For data in datas: Classs = data.xpath ('div/ul/li/@class') # line1-line60 IDDs = data.xpath (' div/ul/li/@id') # id titles = data.xpath ('div/ul/li/a/@title') # title prices = data.xpath (' div/ul/) Li/p [3] / span [1] / text ()'# Book Price source_prices = data.xpath ('div/ul/li/p [3] / span [2] / text ()') # original Book Price discounts = data.xpath ('div/ul/li/p [3] / span [3] / text ()') # Book discount # dian_prices = data.xpath ('div/ul/ Li/p [3] / a [2] / i/text ()') # ebook price authors = data.xpath ('div/ul/li/p [5] / span [1] / a [1] / @ title') # author publish_times = data.xpath (' div/ul/li/p [5] / span [2] / text ()') # publication time publishs = data.xpath ('div/ul/li/ P [5] / span [3] / a/text ()') # Press comments = data.xpath ('div/ul/li/p [4] / a/text ()') # Book reviews urls=data.xpath ('div/ul/li/a/@href')

Note: if you want to crawl the price of e-books, some books do not have e-book prices, so there will be wrong lines when crawled out, so be sure to extract the url of the book page and recursively crawl the details page for null value processing to avoid wrong lines.

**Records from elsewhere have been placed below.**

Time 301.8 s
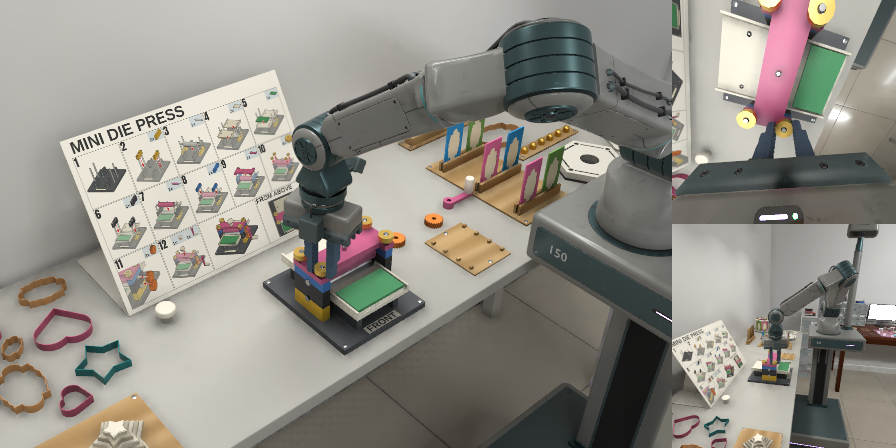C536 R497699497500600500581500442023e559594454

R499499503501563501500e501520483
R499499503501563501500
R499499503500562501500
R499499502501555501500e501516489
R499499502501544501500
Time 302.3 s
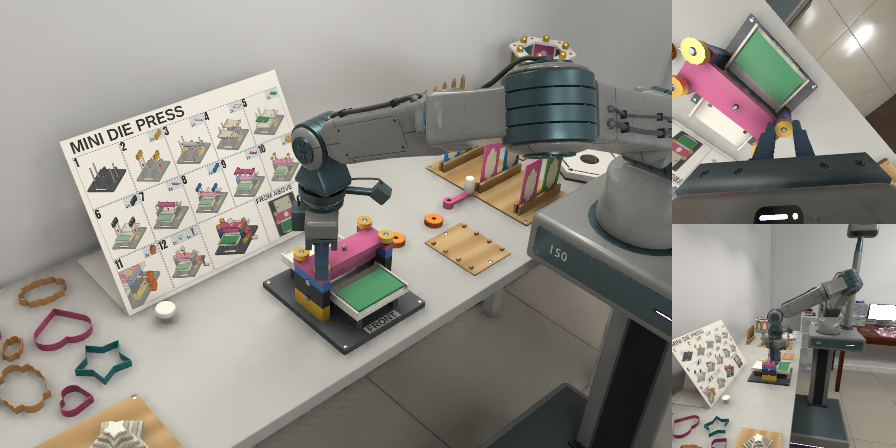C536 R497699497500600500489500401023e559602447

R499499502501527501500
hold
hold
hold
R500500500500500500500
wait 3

(3) Save crawl information into database

Here we will crawl information into the database, we need to connect to the database and establish database tables to facilitate subsequent storage. The data connection and table establishment codes are as follows:

Db= pymysql.connect (host='localhost', user='root', passwd=' Library password', db=' Library name: Learn_data', port=3306, charset='utf8') print ("Database connection") cursor = db.cursor () cursor.execute ("DROP TABLE IF EXISTS Learn_data.dangdangweb_info_detail") sql = "" CREATE TABLE IF not EXISTS Learn_data.dangdangweb_info_detail (id int auto_increment primary key, Class CHAR, IDD CHAR, title CHAR) Price CHAR, source_price CHAR, discount CHAR, author CHAR, publish_time CHAR, publish CHAR, comment CHAR, dian_price CHAR) DEFAULT CHARSET=utf8 "" cursor.execute (sql)

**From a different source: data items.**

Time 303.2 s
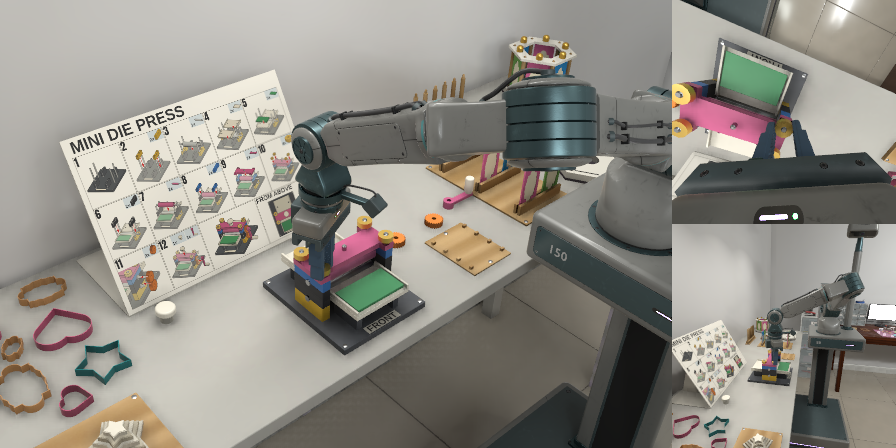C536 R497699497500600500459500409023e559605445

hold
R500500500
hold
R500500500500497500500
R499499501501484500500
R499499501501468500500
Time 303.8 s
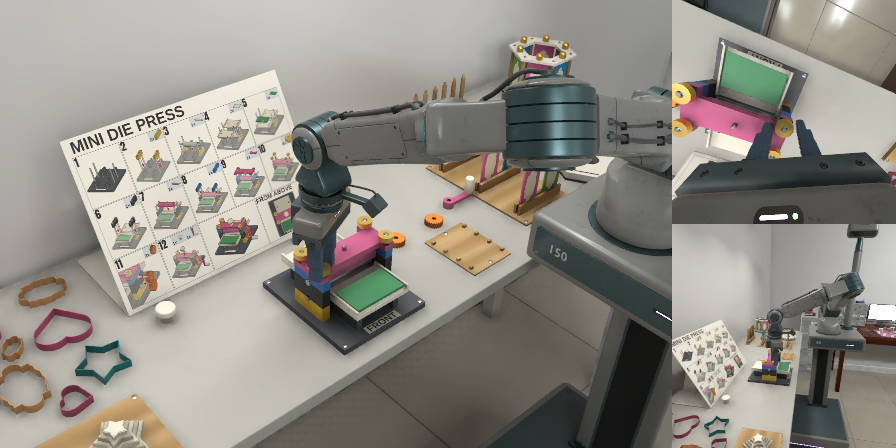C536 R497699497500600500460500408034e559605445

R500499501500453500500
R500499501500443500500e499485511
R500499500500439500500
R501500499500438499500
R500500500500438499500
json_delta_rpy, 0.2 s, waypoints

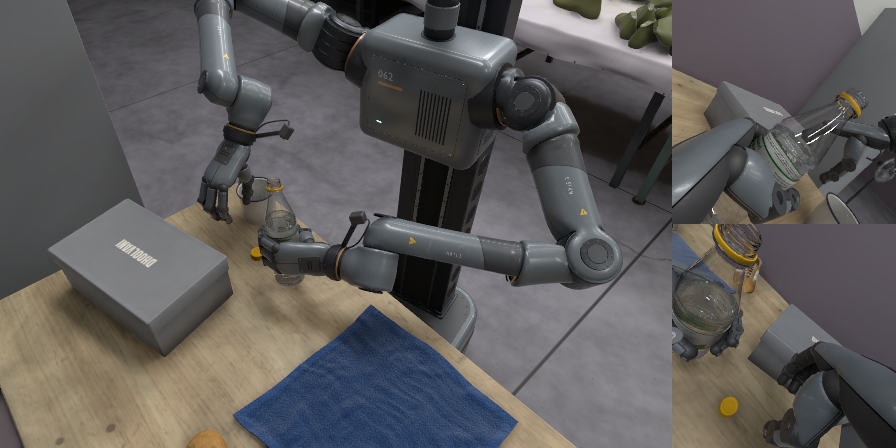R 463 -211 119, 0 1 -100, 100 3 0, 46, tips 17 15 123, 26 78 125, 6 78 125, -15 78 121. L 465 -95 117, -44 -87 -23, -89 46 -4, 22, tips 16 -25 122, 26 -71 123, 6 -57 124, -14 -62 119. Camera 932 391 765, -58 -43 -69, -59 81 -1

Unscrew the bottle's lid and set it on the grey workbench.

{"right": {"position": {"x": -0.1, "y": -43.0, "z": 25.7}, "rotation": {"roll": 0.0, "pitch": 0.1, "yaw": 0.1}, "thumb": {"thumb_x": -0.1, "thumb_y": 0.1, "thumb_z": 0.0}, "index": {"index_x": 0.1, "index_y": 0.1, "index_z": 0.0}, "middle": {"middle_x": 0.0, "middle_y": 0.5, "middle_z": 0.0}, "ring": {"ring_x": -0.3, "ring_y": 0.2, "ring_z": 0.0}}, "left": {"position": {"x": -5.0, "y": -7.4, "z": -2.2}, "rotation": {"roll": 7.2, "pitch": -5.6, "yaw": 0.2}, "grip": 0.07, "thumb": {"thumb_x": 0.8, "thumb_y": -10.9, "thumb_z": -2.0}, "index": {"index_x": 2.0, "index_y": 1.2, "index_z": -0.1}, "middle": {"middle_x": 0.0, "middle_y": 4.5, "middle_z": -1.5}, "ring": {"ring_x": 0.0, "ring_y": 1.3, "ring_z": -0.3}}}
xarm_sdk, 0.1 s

The crawled data is stored in the table as follows: cursor.execute ("insert into dangdangweb_info_detail (Class,IDD,title,price,source_price,discount,author,publish_time,publish,comment,dian_price)", "values (% sforce% s,% s), (str (Class), str (IDD), str (title), str (price)). Str (source_price), str (discount), str (author), str (publish_time), str (publish), str (comment), str (dian_ print [0])

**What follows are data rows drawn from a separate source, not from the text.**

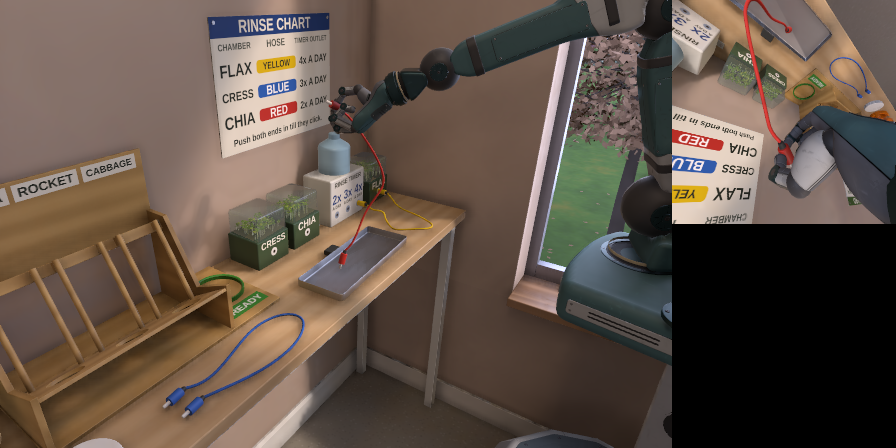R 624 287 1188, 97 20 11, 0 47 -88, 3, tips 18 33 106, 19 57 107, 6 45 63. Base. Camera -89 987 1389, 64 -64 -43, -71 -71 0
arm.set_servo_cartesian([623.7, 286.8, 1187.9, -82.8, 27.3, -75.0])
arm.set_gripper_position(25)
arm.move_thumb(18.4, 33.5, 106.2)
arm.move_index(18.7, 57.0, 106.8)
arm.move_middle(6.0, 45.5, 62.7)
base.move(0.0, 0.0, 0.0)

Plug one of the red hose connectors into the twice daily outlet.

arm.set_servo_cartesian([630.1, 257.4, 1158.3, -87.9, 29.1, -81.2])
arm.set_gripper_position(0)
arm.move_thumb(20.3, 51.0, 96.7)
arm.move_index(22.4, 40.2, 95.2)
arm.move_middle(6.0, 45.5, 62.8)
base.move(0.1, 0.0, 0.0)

Finally, you must use: db.commit () to close the database, otherwise the data will not be stored correctly in the table.

3. Crawl result

Finally, we can crawl normally by integrating the above code. The screenshot of the stored result is as follows:

The above is all the contents of the article "how to use python to crawl all data analysis books and information on Dangdang". Thank you for reading! I believe we all have a certain understanding, hope to share the content to help you, if you want to learn more knowledge, welcome to follow the industry information channel!

Welcome to subscribe "Shulou Technology Information " to get latest news, interesting things and hot topics in the IT industry, and controls the hottest and latest Internet news, technology news and IT industry trends.

*The comments in the above article only represent the author's personal views and do not represent the views and positions of this website. If you have more insights, please feel free to contribute and share.